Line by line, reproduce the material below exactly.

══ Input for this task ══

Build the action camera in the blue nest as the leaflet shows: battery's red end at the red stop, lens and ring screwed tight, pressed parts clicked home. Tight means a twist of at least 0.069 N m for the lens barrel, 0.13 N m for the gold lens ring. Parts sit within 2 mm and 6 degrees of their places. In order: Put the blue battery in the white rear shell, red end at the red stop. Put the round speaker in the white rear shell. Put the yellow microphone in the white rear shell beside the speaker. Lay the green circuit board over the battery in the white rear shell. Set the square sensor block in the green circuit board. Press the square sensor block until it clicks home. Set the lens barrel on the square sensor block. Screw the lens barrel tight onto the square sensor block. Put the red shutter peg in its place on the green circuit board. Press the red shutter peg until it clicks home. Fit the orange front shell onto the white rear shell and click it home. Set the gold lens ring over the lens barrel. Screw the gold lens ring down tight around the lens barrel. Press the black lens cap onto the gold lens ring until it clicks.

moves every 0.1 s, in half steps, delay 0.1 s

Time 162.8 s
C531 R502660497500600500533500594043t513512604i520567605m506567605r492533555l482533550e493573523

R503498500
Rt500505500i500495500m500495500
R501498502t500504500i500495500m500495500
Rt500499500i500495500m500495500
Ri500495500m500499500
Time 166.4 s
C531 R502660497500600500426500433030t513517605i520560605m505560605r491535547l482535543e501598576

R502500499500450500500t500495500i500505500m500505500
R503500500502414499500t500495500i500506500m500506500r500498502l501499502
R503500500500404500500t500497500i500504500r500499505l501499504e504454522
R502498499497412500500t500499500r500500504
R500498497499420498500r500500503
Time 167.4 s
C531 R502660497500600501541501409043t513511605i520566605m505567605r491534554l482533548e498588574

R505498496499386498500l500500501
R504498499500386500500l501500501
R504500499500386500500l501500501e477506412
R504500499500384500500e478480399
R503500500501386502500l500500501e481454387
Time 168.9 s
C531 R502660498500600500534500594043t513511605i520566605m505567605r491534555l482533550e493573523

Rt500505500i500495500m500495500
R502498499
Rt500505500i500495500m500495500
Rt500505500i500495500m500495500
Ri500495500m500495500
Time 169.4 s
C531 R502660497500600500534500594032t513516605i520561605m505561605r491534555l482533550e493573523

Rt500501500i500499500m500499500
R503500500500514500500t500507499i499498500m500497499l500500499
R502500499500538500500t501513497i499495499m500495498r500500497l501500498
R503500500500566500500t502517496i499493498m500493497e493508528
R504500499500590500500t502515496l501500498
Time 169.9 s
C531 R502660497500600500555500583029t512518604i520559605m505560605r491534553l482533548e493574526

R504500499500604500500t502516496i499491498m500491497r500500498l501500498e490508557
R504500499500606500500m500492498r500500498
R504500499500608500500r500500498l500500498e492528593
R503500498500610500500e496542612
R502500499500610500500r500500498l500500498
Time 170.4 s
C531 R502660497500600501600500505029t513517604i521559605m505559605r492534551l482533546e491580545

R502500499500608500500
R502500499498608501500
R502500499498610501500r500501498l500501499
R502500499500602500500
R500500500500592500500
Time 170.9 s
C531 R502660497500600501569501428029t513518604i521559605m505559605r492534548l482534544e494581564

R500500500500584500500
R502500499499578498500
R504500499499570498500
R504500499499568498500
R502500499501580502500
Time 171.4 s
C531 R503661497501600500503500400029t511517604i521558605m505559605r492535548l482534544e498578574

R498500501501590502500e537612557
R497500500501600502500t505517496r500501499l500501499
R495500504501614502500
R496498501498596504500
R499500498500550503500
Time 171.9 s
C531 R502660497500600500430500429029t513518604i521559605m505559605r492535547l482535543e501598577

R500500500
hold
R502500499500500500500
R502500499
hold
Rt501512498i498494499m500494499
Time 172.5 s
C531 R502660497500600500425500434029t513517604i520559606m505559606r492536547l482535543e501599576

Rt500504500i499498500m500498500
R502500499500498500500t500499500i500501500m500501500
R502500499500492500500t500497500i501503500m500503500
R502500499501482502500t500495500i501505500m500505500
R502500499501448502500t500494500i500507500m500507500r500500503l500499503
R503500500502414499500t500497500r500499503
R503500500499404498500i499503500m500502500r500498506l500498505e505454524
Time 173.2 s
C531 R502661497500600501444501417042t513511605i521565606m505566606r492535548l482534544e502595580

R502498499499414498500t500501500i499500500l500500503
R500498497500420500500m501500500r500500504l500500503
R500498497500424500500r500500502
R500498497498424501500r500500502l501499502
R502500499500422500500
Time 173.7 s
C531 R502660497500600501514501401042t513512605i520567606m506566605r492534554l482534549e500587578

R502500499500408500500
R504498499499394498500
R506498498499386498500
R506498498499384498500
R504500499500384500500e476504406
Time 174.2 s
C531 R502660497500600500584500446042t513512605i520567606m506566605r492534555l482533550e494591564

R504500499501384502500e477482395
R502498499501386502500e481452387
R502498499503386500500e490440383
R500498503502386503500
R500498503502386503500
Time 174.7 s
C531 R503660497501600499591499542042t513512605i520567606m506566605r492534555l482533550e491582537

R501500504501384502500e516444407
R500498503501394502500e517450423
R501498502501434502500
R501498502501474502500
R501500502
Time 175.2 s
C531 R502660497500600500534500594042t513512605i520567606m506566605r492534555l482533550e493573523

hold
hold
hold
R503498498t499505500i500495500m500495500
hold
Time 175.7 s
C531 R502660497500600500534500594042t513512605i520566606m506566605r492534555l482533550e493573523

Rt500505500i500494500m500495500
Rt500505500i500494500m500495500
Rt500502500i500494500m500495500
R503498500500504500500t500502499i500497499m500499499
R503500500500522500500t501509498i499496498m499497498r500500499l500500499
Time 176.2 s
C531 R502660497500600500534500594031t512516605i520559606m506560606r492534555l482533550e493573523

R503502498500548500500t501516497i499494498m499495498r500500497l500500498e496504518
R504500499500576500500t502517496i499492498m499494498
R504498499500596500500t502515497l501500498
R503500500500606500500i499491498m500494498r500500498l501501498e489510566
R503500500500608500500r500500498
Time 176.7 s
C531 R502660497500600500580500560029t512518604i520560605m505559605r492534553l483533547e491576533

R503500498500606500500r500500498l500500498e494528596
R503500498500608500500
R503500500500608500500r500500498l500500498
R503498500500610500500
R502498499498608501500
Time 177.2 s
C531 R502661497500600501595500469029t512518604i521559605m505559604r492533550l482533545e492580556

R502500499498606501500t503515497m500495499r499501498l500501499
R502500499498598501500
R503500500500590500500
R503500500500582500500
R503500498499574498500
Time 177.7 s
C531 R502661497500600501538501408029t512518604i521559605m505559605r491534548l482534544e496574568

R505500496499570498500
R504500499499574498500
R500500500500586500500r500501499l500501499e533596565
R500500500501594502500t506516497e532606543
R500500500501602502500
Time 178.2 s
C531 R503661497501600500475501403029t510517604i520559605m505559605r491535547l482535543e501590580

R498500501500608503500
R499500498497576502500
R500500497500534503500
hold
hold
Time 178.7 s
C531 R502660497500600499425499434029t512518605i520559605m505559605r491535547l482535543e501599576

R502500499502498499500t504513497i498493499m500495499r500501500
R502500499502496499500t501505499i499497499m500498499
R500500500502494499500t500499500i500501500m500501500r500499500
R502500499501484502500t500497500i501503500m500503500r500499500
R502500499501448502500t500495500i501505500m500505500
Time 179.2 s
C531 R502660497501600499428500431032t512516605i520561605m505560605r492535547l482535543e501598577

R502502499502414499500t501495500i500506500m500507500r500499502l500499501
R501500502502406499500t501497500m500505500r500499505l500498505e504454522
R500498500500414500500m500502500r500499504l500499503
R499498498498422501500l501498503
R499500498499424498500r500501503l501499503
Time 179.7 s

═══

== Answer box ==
Build the action camera in the blue nest as the leaflet shows: battery's red end at the red stop, lens and ring screwed tight, pressed parts clicked home. Tight means a twist of at least 0.069 N m for the lens barrel, 0.13 N m for the gold lens ring. Parts sit within 2 mm and 6 degrees of their places. In order: Put the blue battery in the white rear shell, red end at the red stop. Put the round speaker in the white rear shell. Put the yellow microphone in the white rear shell beside the speaker. Lay the green circuit board over the battery in the white rear shell. Set the square sensor block in the green circuit board. Press the square sensor block until it clicks home. Set the lens barrel on the square sensor block. Screw the lens barrel tight onto the square sensor block. Put the red shutter peg in its place on the green circuit board. Press the red shutter peg until it clicks home. Fit the orange front shell onto the white rear shell and click it home. Set the gold lens ring over the lens barrel. Screw the gold lens ring down tight around the lens barrel. Press the black lens cap onto the gold lens ring until it clicks.

moves every 0.1 s, in half steps, delay 0.1 s

Time 162.8 s
C531 R502660497500600500533500594043t513512604i520567605m506567605r492533555l482533550e493573523

R503498500
Rt500505500i500495500m500495500
R501498502t500504500i500495500m500495500
Rt500499500i500495500m500495500
Ri500495500m500499500
Time 166.4 s
C531 R502660497500600500426500433030t513517605i520560605m505560605r491535547l482535543e501598576

R502500499500450500500t500495500i500505500m500505500
R503500500502414499500t500495500i500506500m500506500r500498502l501499502
R503500500500404500500t500497500i500504500r500499505l501499504e504454522
R502498499497412500500t500499500r500500504
R500498497499420498500r500500503
Time 167.4 s
C531 R502660497500600501541501409043t513511605i520566605m505567605r491534554l482533548e498588574

R505498496499386498500l500500501
R504498499500386500500l501500501
R504500499500386500500l501500501e477506412
R504500499500384500500e478480399
R503500500501386502500l500500501e481454387
Time 168.9 s
C531 R502660498500600500534500594043t513511605i520566605m505567605r491534555l482533550e493573523

Rt500505500i500495500m500495500
R502498499
Rt500505500i500495500m500495500
Rt500505500i500495500m500495500
Ri500495500m500495500
Time 169.4 s
C531 R502660497500600500534500594032t513516605i520561605m505561605r491534555l482533550e493573523

Rt500501500i500499500m500499500
R503500500500514500500t500507499i499498500m500497499l500500499
R502500499500538500500t501513497i499495499m500495498r500500497l501500498
R503500500500566500500t502517496i499493498m500493497e493508528
R504500499500590500500t502515496l501500498
Time 169.9 s
C531 R502660497500600500555500583029t512518604i520559605m505560605r491534553l482533548e493574526

R504500499500604500500t502516496i499491498m500491497r500500498l501500498e490508557
R504500499500606500500m500492498r500500498
R504500499500608500500r500500498l500500498e492528593
R503500498500610500500e496542612
R502500499500610500500r500500498l500500498
Time 170.4 s
C531 R502660497500600501600500505029t513517604i521559605m505559605r492534551l482533546e491580545

R502500499500608500500
R502500499498608501500
R502500499498610501500r500501498l500501499
R502500499500602500500
R500500500500592500500
Time 170.9 s
C531 R502660497500600501569501428029t513518604i521559605m505559605r492534548l482534544e494581564

R500500500500584500500
R502500499499578498500
R504500499499570498500
R504500499499568498500
R502500499501580502500
Time 171.4 s
C531 R503661497501600500503500400029t511517604i521558605m505559605r492535548l482534544e498578574

R498500501501590502500e537612557
R497500500501600502500t505517496r500501499l500501499
R495500504501614502500
R496498501498596504500
R499500498500550503500
Time 171.9 s
C531 R502660497500600500430500429029t513518604i521559605m505559605r492535547l482535543e501598577

R500500500
hold
R502500499500500500500
R502500499
hold
Rt501512498i498494499m500494499
Time 172.5 s
C531 R502660497500600500425500434029t513517604i520559606m505559606r492536547l482535543e501599576

Rt500504500i499498500m500498500
R502500499500498500500t500499500i500501500m500501500
R502500499500492500500t500497500i501503500m500503500
R502500499501482502500t500495500i501505500m500505500
R502500499501448502500t500494500i500507500m500507500r500500503l500499503
R503500500502414499500t500497500r500499503
R503500500499404498500i499503500m500502500r500498506l500498505e505454524
Time 173.2 s
C531 R502661497500600501444501417042t513511605i521565606m505566606r492535548l482534544e502595580

R502498499499414498500t500501500i499500500l500500503
R500498497500420500500m501500500r500500504l500500503
R500498497500424500500r500500502
R500498497498424501500r500500502l501499502
R502500499500422500500
Time 173.7 s
C531 R502660497500600501514501401042t513512605i520567606m506566605r492534554l482534549e500587578

R502500499500408500500
R504498499499394498500
R506498498499386498500
R506498498499384498500
R504500499500384500500e476504406
Time 174.2 s
C531 R502660497500600500584500446042t513512605i520567606m506566605r492534555l482533550e494591564

R504500499501384502500e477482395
R502498499501386502500e481452387
R502498499503386500500e490440383
R500498503502386503500
R500498503502386503500
Time 174.7 s
C531 R503660497501600499591499542042t513512605i520567606m506566605r492534555l482533550e491582537

R501500504501384502500e516444407
R500498503501394502500e517450423
R501498502501434502500
R501498502501474502500
R501500502
Time 175.2 s
C531 R502660497500600500534500594042t513512605i520567606m506566605r492534555l482533550e493573523

hold
hold
hold
R503498498t499505500i500495500m500495500
hold
Time 175.7 s
C531 R502660497500600500534500594042t513512605i520566606m506566605r492534555l482533550e493573523

Rt500505500i500494500m500495500
Rt500505500i500494500m500495500
Rt500502500i500494500m500495500
R503498500500504500500t500502499i500497499m500499499
R503500500500522500500t501509498i499496498m499497498r500500499l500500499
Time 176.2 s
C531 R502660497500600500534500594031t512516605i520559606m506560606r492534555l482533550e493573523

R503502498500548500500t501516497i499494498m499495498r500500497l500500498e496504518
R504500499500576500500t502517496i499492498m499494498
R504498499500596500500t502515497l501500498
R503500500500606500500i499491498m500494498r500500498l501501498e489510566
R503500500500608500500r500500498
Time 176.7 s
C531 R502660497500600500580500560029t512518604i520560605m505559605r492534553l483533547e491576533

R503500498500606500500r500500498l500500498e494528596
R503500498500608500500
R503500500500608500500r500500498l500500498
R503498500500610500500
R502498499498608501500
Time 177.2 s
C531 R502661497500600501595500469029t512518604i521559605m505559604r492533550l482533545e492580556

R502500499498606501500t503515497m500495499r499501498l500501499
R502500499498598501500
R503500500500590500500
R503500500500582500500
R503500498499574498500
Time 177.7 s
C531 R502661497500600501538501408029t512518604i521559605m505559605r491534548l482534544e496574568

R505500496499570498500
R504500499499574498500
R500500500500586500500r500501499l500501499e533596565
R500500500501594502500t506516497e532606543
R500500500501602502500
Time 178.2 s
C531 R503661497501600500475501403029t510517604i520559605m505559605r491535547l482535543e501590580

R498500501500608503500
R499500498497576502500
R500500497500534503500
hold
hold
Time 178.7 s
C531 R502660497500600499425499434029t512518605i520559605m505559605r491535547l482535543e501599576

R502500499502498499500t504513497i498493499m500495499r500501500
R502500499502496499500t501505499i499497499m500498499
R500500500502494499500t500499500i500501500m500501500r500499500
R502500499501484502500t500497500i501503500m500503500r500499500
R502500499501448502500t500495500i501505500m500505500
Time 179.2 s
C531 R502660497501600499428500431032t512516605i520561605m505560605r492535547l482535543e501598577

R502502499502414499500t501495500i500506500m500507500r500499502l500499501
R501500502502406499500t501497500m500505500r500499505l500498505e504454522
R500498500500414500500m500502500r500499504l500499503
R499498498498422501500l501498503
R499500498499424498500r500501503l501499503
Time 179.7 s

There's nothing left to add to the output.